In the press release, the doctors explain that the patient used to eat Pisces and live crabs. He would have contaminated himself by ingesting larvae of Dracunculus medinensis present on these uncooked animals. The water source will surely be analyzed to detect the presence of the larvae of the parasite.

Almost eradicated parasitic worm

The larvae are absorbed by small shellfish aquatic, the cyclops in which they grow and become infestant (stage L3). The human being, or another mammal, becomes contaminated by drinking unfiltered, parasitized water. In its life cycle, mammals are thehost definitive of this nematode parasite. In parasites, the definitive host corresponds to the organism in which the parasite will reach its adult size and carry out its sexual reproduction (unlike the intermediate host, here cyclops).

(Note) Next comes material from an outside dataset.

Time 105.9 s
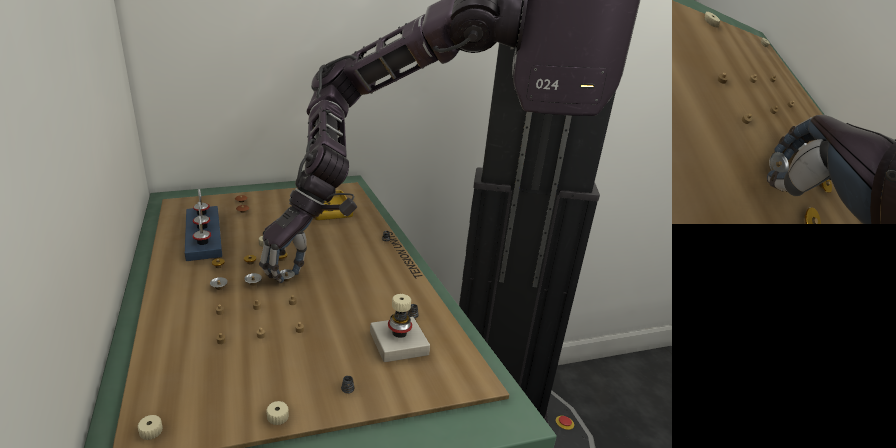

The larvae are released in the intestine and migrate to the tissues subcutaneous where they continue their development. Once adult and in the presence of water, the female pierces the skin, which at the same time creates a painful abscess often on the feet or hands, to spill its larvae which will again infest cyclops.

As there is no specific treatment for dracunculiasis, doctors treated the young man by administering an anthelmintic targeting nematodes, and removing the worms from his wounds.

If dracunculiasis is unprecedented in Vietnam, it has been endemic many African countries, mainly in rural areas. In the 1980s, 3.5 million people suffered from this disease. Today, it is disappearing thanks to eradication campaigns. According to the World Health Organization, Among the 20 countries where the disease was endemic, only two reported cases in 2017: Ethiopia and Chad (fifteen cases each). In May 2023, Ethiopia identified seven cases humans and 50 people under observation in the Gambella region. If the worm no longer infects millions of humans, it is still present in other mammals such as the dog or the cat.